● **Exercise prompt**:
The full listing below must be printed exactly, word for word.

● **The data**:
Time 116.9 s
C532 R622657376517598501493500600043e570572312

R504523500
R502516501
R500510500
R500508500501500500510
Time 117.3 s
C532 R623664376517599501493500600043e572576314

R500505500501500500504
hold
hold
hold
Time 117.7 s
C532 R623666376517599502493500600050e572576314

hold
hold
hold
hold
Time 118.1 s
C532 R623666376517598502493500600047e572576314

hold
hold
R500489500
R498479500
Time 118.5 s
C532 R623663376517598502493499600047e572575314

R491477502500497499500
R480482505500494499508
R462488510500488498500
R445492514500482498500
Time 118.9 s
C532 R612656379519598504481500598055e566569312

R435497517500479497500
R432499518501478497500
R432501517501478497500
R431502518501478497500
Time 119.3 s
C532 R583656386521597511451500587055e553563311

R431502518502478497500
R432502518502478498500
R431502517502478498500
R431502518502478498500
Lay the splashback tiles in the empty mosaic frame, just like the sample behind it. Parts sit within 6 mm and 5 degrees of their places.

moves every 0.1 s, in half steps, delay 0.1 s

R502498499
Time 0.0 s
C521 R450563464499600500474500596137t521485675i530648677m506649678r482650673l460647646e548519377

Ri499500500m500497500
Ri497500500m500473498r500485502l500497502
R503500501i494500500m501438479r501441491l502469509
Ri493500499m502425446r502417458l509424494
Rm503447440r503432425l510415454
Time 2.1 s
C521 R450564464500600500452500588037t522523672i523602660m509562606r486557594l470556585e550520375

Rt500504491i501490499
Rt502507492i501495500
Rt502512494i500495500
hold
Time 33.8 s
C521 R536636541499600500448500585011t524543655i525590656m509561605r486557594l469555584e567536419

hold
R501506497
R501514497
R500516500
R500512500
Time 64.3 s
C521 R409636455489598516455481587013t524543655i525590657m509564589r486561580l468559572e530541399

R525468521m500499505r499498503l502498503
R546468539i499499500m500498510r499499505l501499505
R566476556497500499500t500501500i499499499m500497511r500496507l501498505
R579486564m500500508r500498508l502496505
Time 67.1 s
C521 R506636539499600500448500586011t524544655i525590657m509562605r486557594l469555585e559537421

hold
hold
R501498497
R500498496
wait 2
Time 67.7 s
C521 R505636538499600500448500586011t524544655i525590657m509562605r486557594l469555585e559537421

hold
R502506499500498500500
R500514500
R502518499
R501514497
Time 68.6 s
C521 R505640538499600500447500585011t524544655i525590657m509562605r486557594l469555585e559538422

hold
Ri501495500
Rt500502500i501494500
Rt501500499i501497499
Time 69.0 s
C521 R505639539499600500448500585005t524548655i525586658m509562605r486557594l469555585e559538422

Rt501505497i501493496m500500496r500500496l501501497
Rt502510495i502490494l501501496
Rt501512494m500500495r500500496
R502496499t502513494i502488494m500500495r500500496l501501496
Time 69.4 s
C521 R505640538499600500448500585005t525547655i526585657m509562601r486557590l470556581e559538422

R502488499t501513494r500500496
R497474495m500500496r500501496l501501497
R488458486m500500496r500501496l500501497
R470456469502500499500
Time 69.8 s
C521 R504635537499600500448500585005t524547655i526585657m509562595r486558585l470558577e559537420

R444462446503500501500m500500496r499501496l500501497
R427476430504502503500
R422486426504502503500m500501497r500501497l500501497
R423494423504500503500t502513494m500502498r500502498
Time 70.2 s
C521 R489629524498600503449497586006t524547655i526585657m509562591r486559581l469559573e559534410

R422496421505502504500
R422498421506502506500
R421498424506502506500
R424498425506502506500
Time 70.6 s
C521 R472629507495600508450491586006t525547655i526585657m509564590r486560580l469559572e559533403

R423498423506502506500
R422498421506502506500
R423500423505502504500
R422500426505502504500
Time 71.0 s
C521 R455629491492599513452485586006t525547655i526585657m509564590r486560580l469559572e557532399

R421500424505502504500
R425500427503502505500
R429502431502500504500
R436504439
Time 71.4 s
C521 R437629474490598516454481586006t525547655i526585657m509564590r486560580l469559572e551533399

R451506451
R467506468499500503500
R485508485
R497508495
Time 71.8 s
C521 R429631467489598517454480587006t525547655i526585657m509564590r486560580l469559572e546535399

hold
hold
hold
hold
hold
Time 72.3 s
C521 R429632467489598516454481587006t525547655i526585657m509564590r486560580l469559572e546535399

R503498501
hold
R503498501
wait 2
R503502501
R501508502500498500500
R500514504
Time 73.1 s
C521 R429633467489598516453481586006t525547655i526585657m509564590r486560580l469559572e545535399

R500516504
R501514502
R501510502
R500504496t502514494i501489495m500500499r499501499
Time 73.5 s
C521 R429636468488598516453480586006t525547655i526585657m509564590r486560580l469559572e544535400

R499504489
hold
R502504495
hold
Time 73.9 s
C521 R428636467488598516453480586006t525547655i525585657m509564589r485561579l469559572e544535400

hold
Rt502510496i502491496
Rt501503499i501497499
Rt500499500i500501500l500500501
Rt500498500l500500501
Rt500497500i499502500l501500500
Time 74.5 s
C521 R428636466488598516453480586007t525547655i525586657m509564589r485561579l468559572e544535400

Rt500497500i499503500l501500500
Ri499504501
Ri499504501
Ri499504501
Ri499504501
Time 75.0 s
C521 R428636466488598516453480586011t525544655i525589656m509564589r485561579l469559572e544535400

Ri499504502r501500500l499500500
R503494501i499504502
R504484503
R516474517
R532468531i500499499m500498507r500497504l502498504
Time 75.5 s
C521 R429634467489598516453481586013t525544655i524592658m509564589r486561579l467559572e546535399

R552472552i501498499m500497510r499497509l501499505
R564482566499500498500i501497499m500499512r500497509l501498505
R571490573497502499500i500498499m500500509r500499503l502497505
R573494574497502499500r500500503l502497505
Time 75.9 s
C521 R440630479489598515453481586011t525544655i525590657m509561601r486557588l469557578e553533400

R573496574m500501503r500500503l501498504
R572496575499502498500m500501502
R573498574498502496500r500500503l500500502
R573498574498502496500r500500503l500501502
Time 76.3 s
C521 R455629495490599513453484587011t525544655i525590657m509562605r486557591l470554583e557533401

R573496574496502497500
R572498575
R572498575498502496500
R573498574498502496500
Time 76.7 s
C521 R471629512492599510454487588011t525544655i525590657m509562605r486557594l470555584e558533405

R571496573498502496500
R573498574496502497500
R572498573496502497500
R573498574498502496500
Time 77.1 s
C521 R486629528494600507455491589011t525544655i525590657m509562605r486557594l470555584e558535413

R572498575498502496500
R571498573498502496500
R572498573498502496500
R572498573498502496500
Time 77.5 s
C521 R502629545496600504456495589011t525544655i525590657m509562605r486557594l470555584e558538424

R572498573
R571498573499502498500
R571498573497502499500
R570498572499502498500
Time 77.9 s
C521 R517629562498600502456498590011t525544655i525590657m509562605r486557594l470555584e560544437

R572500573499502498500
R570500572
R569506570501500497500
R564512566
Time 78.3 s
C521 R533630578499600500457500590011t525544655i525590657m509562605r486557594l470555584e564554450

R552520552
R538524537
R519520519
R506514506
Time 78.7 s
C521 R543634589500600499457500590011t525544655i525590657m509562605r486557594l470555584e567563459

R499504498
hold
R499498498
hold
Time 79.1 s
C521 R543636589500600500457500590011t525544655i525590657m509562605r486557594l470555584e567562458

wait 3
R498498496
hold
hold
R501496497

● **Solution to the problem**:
Time 116.9 s
C532 R622657376517598501493500600043e570572312

R504523500
R502516501
R500510500
R500508500501500500510
Time 117.3 s
C532 R623664376517599501493500600043e572576314

R500505500501500500504
hold
hold
hold
Time 117.7 s
C532 R623666376517599502493500600050e572576314

hold
hold
hold
hold
Time 118.1 s
C532 R623666376517598502493500600047e572576314

hold
hold
R500489500
R498479500
Time 118.5 s
C532 R623663376517598502493499600047e572575314

R491477502500497499500
R480482505500494499508
R462488510500488498500
R445492514500482498500
Time 118.9 s
C532 R612656379519598504481500598055e566569312

R435497517500479497500
R432499518501478497500
R432501517501478497500
R431502518501478497500
Time 119.3 s
C532 R583656386521597511451500587055e553563311

R431502518502478497500
R432502518502478498500
R431502517502478498500
R431502518502478498500
Lay the splashback tiles in the empty mosaic frame, just like the sample behind it. Parts sit within 6 mm and 5 degrees of their places.

moves every 0.1 s, in half steps, delay 0.1 s

R502498499
Time 0.0 s
C521 R450563464499600500474500596137t521485675i530648677m506649678r482650673l460647646e548519377

Ri499500500m500497500
Ri497500500m500473498r500485502l500497502
R503500501i494500500m501438479r501441491l502469509
Ri493500499m502425446r502417458l509424494
Rm503447440r503432425l510415454
Time 2.1 s
C521 R450564464500600500452500588037t522523672i523602660m509562606r486557594l470556585e550520375

Rt500504491i501490499
Rt502507492i501495500
Rt502512494i500495500
hold
Time 33.8 s
C521 R536636541499600500448500585011t524543655i525590656m509561605r486557594l469555584e567536419

hold
R501506497
R501514497
R500516500
R500512500
Time 64.3 s
C521 R409636455489598516455481587013t524543655i525590657m509564589r486561580l468559572e530541399

R525468521m500499505r499498503l502498503
R546468539i499499500m500498510r499499505l501499505
R566476556497500499500t500501500i499499499m500497511r500496507l501498505
R579486564m500500508r500498508l502496505
Time 67.1 s
C521 R506636539499600500448500586011t524544655i525590657m509562605r486557594l469555585e559537421

hold
hold
R501498497
R500498496
wait 2
Time 67.7 s
C521 R505636538499600500448500586011t524544655i525590657m509562605r486557594l469555585e559537421

hold
R502506499500498500500
R500514500
R502518499
R501514497
Time 68.6 s
C521 R505640538499600500447500585011t524544655i525590657m509562605r486557594l469555585e559538422

hold
Ri501495500
Rt500502500i501494500
Rt501500499i501497499
Time 69.0 s
C521 R505639539499600500448500585005t524548655i525586658m509562605r486557594l469555585e559538422

Rt501505497i501493496m500500496r500500496l501501497
Rt502510495i502490494l501501496
Rt501512494m500500495r500500496
R502496499t502513494i502488494m500500495r500500496l501501496
Time 69.4 s
C521 R505640538499600500448500585005t525547655i526585657m509562601r486557590l470556581e559538422

R502488499t501513494r500500496
R497474495m500500496r500501496l501501497
R488458486m500500496r500501496l500501497
R470456469502500499500
Time 69.8 s
C521 R504635537499600500448500585005t524547655i526585657m509562595r486558585l470558577e559537420

R444462446503500501500m500500496r499501496l500501497
R427476430504502503500
R422486426504502503500m500501497r500501497l500501497
R423494423504500503500t502513494m500502498r500502498
Time 70.2 s
C521 R489629524498600503449497586006t524547655i526585657m509562591r486559581l469559573e559534410

R422496421505502504500
R422498421506502506500
R421498424506502506500
R424498425506502506500
Time 70.6 s
C521 R472629507495600508450491586006t525547655i526585657m509564590r486560580l469559572e559533403

R423498423506502506500
R422498421506502506500
R423500423505502504500
R422500426505502504500
Time 71.0 s
C521 R455629491492599513452485586006t525547655i526585657m509564590r486560580l469559572e557532399

R421500424505502504500
R425500427503502505500
R429502431502500504500
R436504439
Time 71.4 s
C521 R437629474490598516454481586006t525547655i526585657m509564590r486560580l469559572e551533399

R451506451
R467506468499500503500
R485508485
R497508495
Time 71.8 s
C521 R429631467489598517454480587006t525547655i526585657m509564590r486560580l469559572e546535399

hold
hold
hold
hold
hold
Time 72.3 s
C521 R429632467489598516454481587006t525547655i526585657m509564590r486560580l469559572e546535399

R503498501
hold
R503498501
wait 2
R503502501
R501508502500498500500
R500514504
Time 73.1 s
C521 R429633467489598516453481586006t525547655i526585657m509564590r486560580l469559572e545535399

R500516504
R501514502
R501510502
R500504496t502514494i501489495m500500499r499501499
Time 73.5 s
C521 R429636468488598516453480586006t525547655i526585657m509564590r486560580l469559572e544535400

R499504489
hold
R502504495
hold
Time 73.9 s
C521 R428636467488598516453480586006t525547655i525585657m509564589r485561579l469559572e544535400

hold
Rt502510496i502491496
Rt501503499i501497499
Rt500499500i500501500l500500501
Rt500498500l500500501
Rt500497500i499502500l501500500
Time 74.5 s
C521 R428636466488598516453480586007t525547655i525586657m509564589r485561579l468559572e544535400

Rt500497500i499503500l501500500
Ri499504501
Ri499504501
Ri499504501
Ri499504501
Time 75.0 s
C521 R428636466488598516453480586011t525544655i525589656m509564589r485561579l469559572e544535400

Ri499504502r501500500l499500500
R503494501i499504502
R504484503
R516474517
R532468531i500499499m500498507r500497504l502498504
Time 75.5 s
C521 R429634467489598516453481586013t525544655i524592658m509564589r486561579l467559572e546535399

R552472552i501498499m500497510r499497509l501499505
R564482566499500498500i501497499m500499512r500497509l501498505
R571490573497502499500i500498499m500500509r500499503l502497505
R573494574497502499500r500500503l502497505
Time 75.9 s
C521 R440630479489598515453481586011t525544655i525590657m509561601r486557588l469557578e553533400

R573496574m500501503r500500503l501498504
R572496575499502498500m500501502
R573498574498502496500r500500503l500500502
R573498574498502496500r500500503l500501502
Time 76.3 s
C521 R455629495490599513453484587011t525544655i525590657m509562605r486557591l470554583e557533401

R573496574496502497500
R572498575
R572498575498502496500
R573498574498502496500
Time 76.7 s
C521 R471629512492599510454487588011t525544655i525590657m509562605r486557594l470555584e558533405

R571496573498502496500
R573498574496502497500
R572498573496502497500
R573498574498502496500
Time 77.1 s
C521 R486629528494600507455491589011t525544655i525590657m509562605r486557594l470555584e558535413

R572498575498502496500
R571498573498502496500
R572498573498502496500
R572498573498502496500
Time 77.5 s
C521 R502629545496600504456495589011t525544655i525590657m509562605r486557594l470555584e558538424

R572498573
R571498573499502498500
R571498573497502499500
R570498572499502498500
Time 77.9 s
C521 R517629562498600502456498590011t525544655i525590657m509562605r486557594l470555584e560544437

R572500573499502498500
R570500572
R569506570501500497500
R564512566
Time 78.3 s
C521 R533630578499600500457500590011t525544655i525590657m509562605r486557594l470555584e564554450

R552520552
R538524537
R519520519
R506514506
Time 78.7 s
C521 R543634589500600499457500590011t525544655i525590657m509562605r486557594l470555584e567563459

R499504498
hold
R499498498
hold
Time 79.1 s
C521 R543636589500600500457500590011t525544655i525590657m509562605r486557594l470555584e567562458

wait 3
R498498496
hold
hold
R501496497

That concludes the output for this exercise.